Walking barefoot along the sandy shores of a beautiful ocean is one of my favorite things in all the world to do. This year I had an unusual gift of being able to do that for 14 plus days in a row. Life-giving!
Finding heart shaped shells and rocks along the way, talking things out with Jesus, speaking words of truth from the Psalms or the Lord’s Prayer in sync with the deep-breathing movements of a yoga movement my son taught me, breathing in the salt air, feeling the breeze over my whole body, dipping my toes in the squishy sand as the cool water laps up over my feet, sharing conversations and life with people I dearly love … soul-happy-moments!
This was my life for the last few days and I won’t lie to you, I could really stay in that place for the rest of my life and possibly never turn back but turn back I did as we loaded up the van and made our way back up the interstate to our in-land home in Alabama.
Yesterday, I put my sneakers on and headed out the door to walk on a familiar, yet an oh-so noticeably different terrain …city sidewalks dressed in a drab gray or with a stretch of the imagination —sand-colored. Oil-stained, hot asphalt roads. Hot. Humid. No water to step your feet into to cool off. Pounding the pavement instead of walking alongside the pounding waves of the ocean.
As my senses tried to adjust to the stark differences of my surroundings under my feet, I thought about a phrase the Holy Spirit spoke to me near the end of our vacation.
Even though I could see the sun rising over the Atlantic Ocean in brilliant colors of pink on blue, my mind began racing down the road to all the things I needed to do to pack up and prepare for the journey home. So much thinking! So much to do! And in typical fashion, my mind is prone to wander down roads that lead to anxious thoughts … the “what if’s” and the irrational fear I have of being responsible for the safety concerns of pretty much the entire universe. Yes! That would be me.
However, as the shot fired in the air and the flag went down at the starting line of the mental speedway and my mind revved the engine to anxious thinking, the Holy Spirit shared a simple thought …
“Right here. Right now.”
What did “right here-right now” look like?
Since I had barely opened my morning eyes, right here looked like lying on a comfortable couch …feeling the coolness of the sheet covering me …a soft pillow under my head …view of the ocean to my right. I was breathing. I was alive. I was comfortable and cozy in my little space. That was my reality in the moment. Peace. Comfort.
As if in the gentle, low-tones of morning whispers, the conversation we were having continued as He encouraged me to focus on my current state …my reality in the moment. Stay in that. Be right here. Right now. In this moment. That’s all we need to think about.
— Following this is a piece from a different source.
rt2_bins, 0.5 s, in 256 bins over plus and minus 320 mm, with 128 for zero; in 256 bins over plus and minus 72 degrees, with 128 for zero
Racing down the racetrack of the rest of the day would most surely end in a tragic accident of epic proportion if I let my mind wander far enough down that road. Possibilities not yet seen. Fears of things not yet experienced and most likely never even possible. Scenarios created by irrational fears and responsibilities I was never meant to pick up and carry, as my dear friend reminded me. Not my job. God’s alone.
Instead of carrying responsibilities and thoughts of the future along with all the “what if’s”, I found myself carrying this phrase throughout the day and on into the following days …“Right here. Right now.”
Tomorrow has enough troubles of its own, right! There’s no need to go there until we actually are there. And when we get there, there will be enough grace and mercy for that moment. Real-time peace. There’s always enough. You can’t gather peace ahead of time anyway. There’s just enough for each moment. Manna for today. Daily bread.
You can’t borrow from the future but you can take comfort in remembering yesterday’s peace that was beyond any natural understanding. You can remember how God got you through it all even in your darkest hours. You may have scars but you made it! Peace was there yesterday …it’s here today …it’ll will be here tomorrow because Jesus is right here–right now. He’s the same yesterday, today and tomorrow He was there, He is here, and He will be there.
Today already presented itself with a situation that I knew would have moments of uncertainty …insecurity …possible pain and a sense of loss. I chose to sit in the state of“right here. right now” and enjoy the beautiful people around me and the love we shared for each other.
I don’t know about tomorrow and I honestly don’t know much about the rest of this day but I do know that Jesus is already there. He’s watching and waiting for me and you and He’ll fill us in when we get there with whatever we need to know.
Trust. Rest. Right now. Right here. That’s all we have for now.